During my digital period I was more interested in the equipment of photography than the process and product of photography. Frankly I believe that to be utterly wrong. I have no-one to blame but myself. If I had been following the same buying process as I had with film I'd be on my third digital camera, not my twelfth (the E-M5) and the thirteenth (GX1) with some NEX 5N on the side (number eleven).

I'll grant you that at least half of those cameras were purchased far below MSRP, either as used (all E-1s) or heavily discounted (nearly all the rest, usually $200 or less). But still, I payed full price for the E-P2 and the E-M5, and that was quite a chunk of change all told. (To be honest, while the E-3 was on sale, it still wasn't cheap). That's a whole lotta cash just to satisfy gear acquisition syndrome.

Now I've hit a pretty large wall over gear purchases. It started with the realization that I'm no longer charging around photographing everything like I once did. The reasons why not are varied, but the result is significant. Even though I always carry a camera with me, I seldom go out of my way anymore to stop and photograph something. Anything.

And with that realization of low usage came the mental calculation of all the bodies I've purchased. I don't have all of them any more; I gave an E-1, my E-300, an E-PL1, and the E-PL2 to my youngest. As I wrote about last year one of my E-1s and my E-3, along with the 12-60mm and the 50-200mm zooms were stolen. And the Canon A300 has long since ceased to function. So that culls the number of working digital cameras in this house to six. Six. And I barely use half of them. The rest sit in their bag (the E-1) or in a drawer (the E-P2 and E-PL1).

I have reached an end. I've finally learned it's a fools journey to keep throwing yet more large sums of money after diminishing returns. 12MP really was good enough, and 16MP even more so. ISO 6400 really is more than enough. I've got three 16MP cameras (NEX 5N, E-M5, and GX1) that produce indistinguishable output with decent enough lenses.  And as it turns out decent enough lenses start at around $100 (the Sigmas). That's one reason I haven't gone chasing after $1000+ dollar (and up) über-fast primes or zooms.

I'm going to be finally finishing a review of the E-M5 on thewsreviews Real Soon Now. Here's a spoiler; I'm going to give it a rip-roaring high rating. It will be more than good enough. I'll go into specific details in the review.

I'm at my end of chasing camera gear. Perhaps Thom Hogan is right, and I've now flipped from GAS to Last Camera Syndrome. Only time will tell.

Oh, I forgot. Even my Samsung Galaxy S4 has two cameras built into it. *sigh*


  1. Good one, Bill - and an important thing to learn; you are as right about this as Thom is.

  2. Excellent post. I'm still chasing camera gear with some enthusiasm, but it is becoming increasingly difficult to find problems that only a new camera can solve.

  3. Great writeup, Bill.

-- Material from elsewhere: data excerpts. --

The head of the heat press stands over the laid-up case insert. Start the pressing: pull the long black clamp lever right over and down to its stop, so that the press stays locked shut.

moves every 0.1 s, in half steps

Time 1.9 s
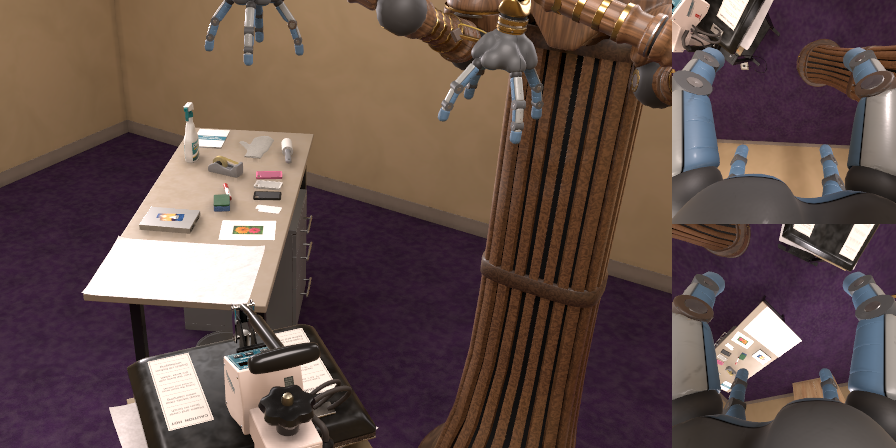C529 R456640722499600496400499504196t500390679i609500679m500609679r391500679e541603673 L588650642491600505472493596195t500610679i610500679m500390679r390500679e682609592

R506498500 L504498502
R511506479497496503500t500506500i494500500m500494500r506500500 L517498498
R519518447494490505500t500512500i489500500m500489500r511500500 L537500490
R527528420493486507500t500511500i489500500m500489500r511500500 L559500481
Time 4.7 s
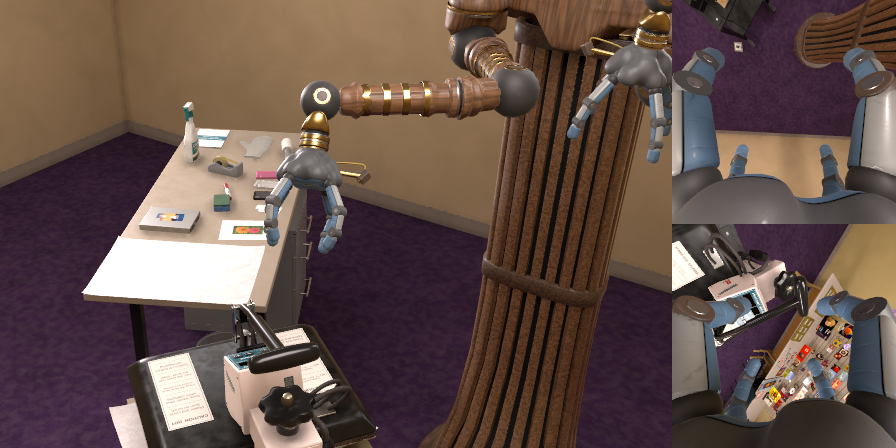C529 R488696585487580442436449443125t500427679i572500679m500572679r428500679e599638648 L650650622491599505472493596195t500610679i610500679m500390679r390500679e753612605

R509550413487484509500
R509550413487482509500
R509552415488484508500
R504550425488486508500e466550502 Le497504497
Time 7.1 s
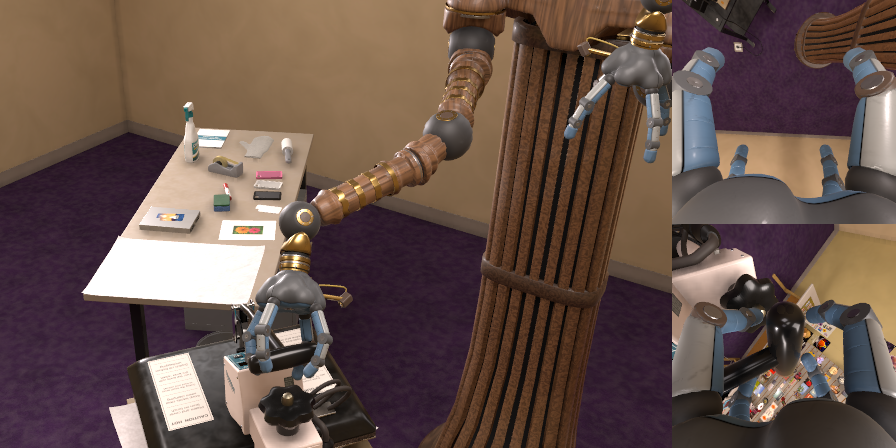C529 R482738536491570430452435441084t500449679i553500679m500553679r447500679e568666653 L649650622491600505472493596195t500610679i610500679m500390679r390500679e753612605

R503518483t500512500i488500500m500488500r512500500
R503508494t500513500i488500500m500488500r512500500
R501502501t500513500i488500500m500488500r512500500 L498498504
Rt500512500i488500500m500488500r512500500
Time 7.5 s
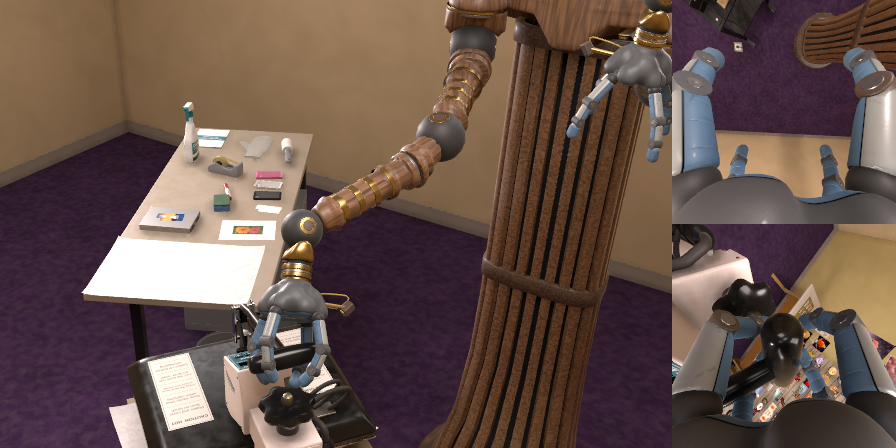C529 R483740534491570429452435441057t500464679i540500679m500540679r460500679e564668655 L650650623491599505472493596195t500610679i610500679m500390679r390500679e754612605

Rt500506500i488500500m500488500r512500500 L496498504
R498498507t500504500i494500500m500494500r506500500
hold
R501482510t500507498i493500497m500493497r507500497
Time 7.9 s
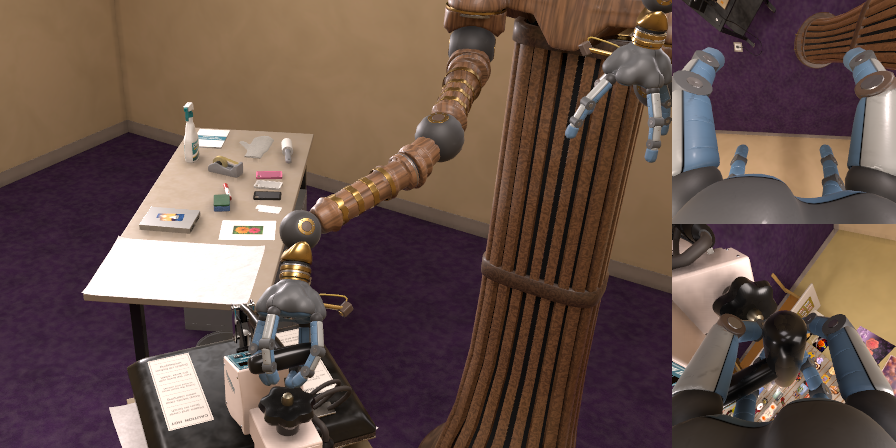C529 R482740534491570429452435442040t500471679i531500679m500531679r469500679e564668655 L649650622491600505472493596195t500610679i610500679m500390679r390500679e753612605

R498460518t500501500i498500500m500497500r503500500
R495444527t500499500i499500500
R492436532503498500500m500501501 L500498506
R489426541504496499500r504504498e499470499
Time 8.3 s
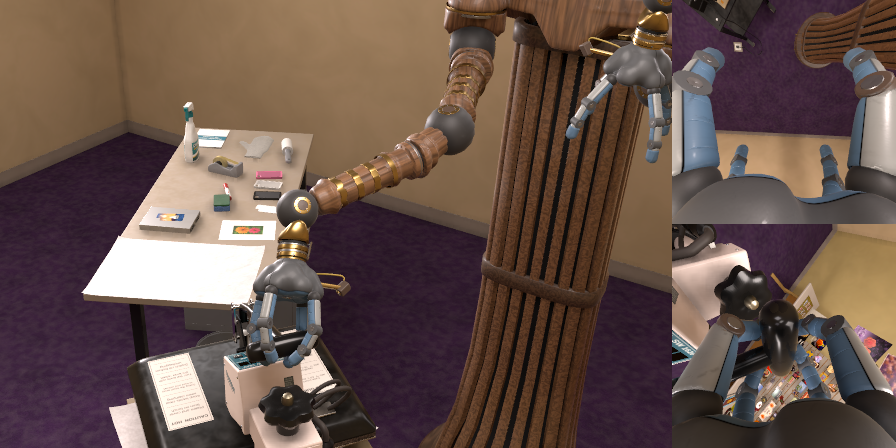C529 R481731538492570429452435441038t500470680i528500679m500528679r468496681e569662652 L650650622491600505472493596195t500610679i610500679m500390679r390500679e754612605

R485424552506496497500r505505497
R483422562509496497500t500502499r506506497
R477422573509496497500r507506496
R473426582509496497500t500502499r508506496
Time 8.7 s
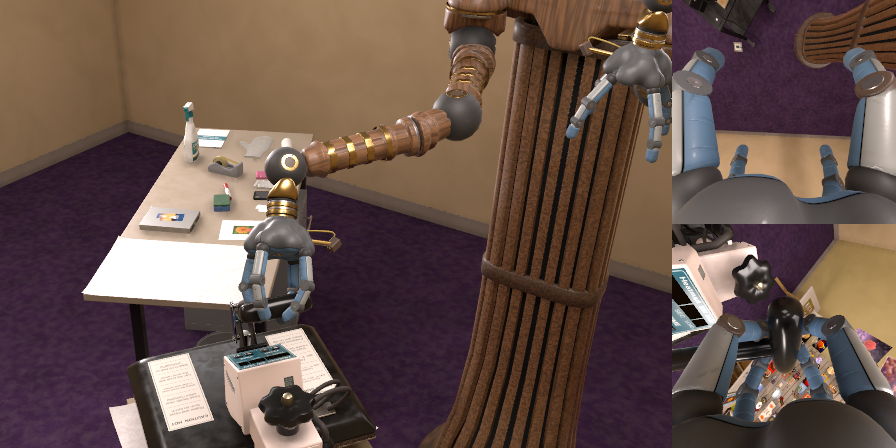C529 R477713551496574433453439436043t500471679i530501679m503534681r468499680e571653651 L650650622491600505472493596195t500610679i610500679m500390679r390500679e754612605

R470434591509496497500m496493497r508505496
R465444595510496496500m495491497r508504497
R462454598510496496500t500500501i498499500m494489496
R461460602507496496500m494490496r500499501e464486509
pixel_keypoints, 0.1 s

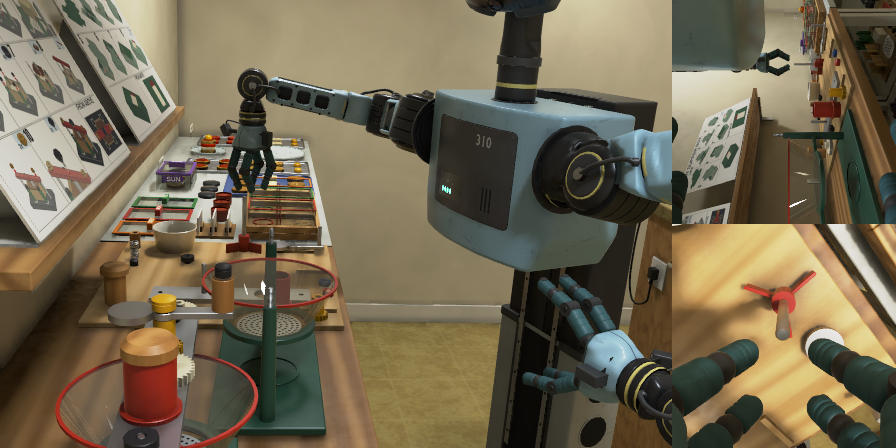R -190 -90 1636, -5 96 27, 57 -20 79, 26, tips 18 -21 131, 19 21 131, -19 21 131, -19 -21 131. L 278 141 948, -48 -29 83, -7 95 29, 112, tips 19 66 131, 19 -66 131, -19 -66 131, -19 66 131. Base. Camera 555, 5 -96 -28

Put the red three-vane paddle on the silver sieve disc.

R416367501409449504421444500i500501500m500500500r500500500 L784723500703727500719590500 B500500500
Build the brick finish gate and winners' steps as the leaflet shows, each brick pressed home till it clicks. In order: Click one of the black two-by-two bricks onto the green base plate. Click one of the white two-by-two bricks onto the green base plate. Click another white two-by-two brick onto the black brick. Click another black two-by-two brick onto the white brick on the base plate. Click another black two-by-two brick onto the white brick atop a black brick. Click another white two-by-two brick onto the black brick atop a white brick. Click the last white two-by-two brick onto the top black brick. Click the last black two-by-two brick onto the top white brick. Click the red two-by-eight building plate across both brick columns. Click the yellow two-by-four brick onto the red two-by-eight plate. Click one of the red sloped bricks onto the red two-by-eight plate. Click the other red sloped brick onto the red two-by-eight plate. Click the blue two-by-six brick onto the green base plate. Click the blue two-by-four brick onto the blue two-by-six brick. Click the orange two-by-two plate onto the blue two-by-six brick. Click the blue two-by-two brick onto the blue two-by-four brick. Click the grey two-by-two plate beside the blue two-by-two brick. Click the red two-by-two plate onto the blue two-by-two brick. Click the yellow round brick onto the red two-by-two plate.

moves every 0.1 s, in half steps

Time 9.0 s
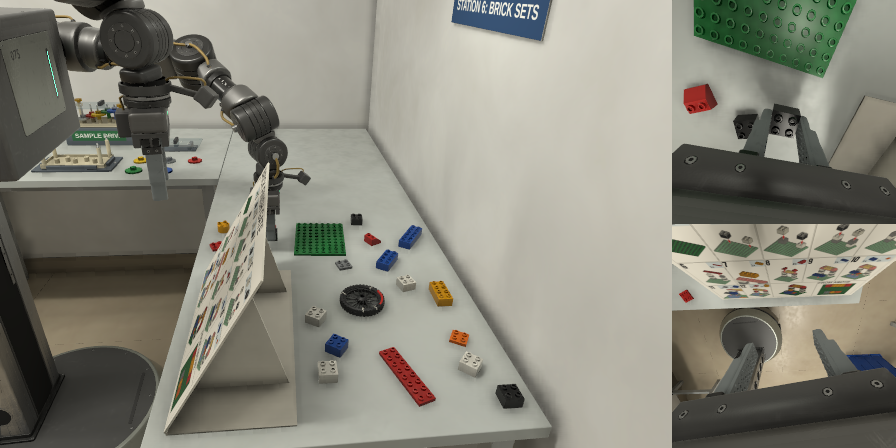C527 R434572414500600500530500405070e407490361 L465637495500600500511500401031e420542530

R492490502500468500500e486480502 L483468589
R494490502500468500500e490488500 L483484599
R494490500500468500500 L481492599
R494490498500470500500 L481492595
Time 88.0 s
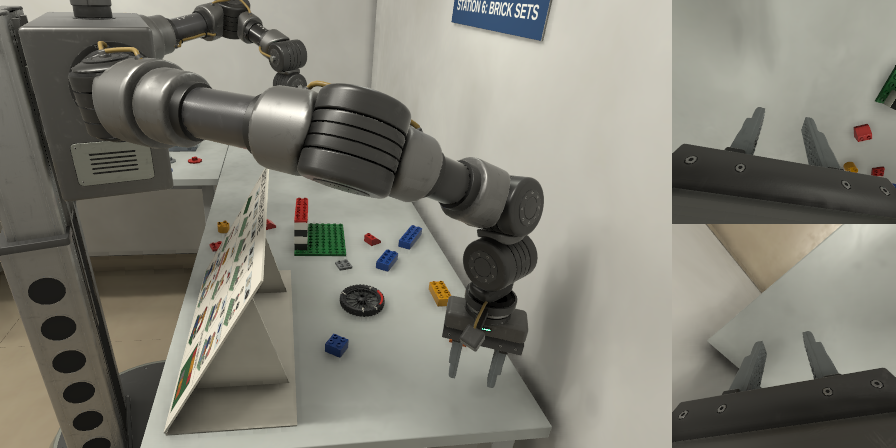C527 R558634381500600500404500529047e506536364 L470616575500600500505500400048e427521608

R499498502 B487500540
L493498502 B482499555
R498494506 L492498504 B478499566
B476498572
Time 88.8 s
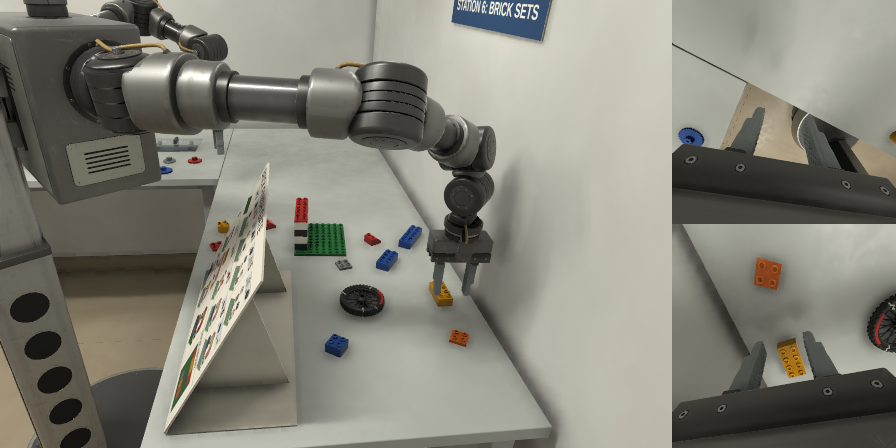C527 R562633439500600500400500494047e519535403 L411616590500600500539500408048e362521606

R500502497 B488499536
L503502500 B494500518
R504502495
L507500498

Seems like a trend and there is some consistency with Kirk's writings.

    1. In the end it comes down to just how many cameras you really need (one, actually) and how often you're willing to "upgrade" to get the "latest" sensor tech. As Kirk once commented the last camera was always the best until whatever the current version came out... I'll say this much, from a personal perspective camera marketing is pretty effective. Why else would we keep buying and buying when the current model we own is still perfectly good?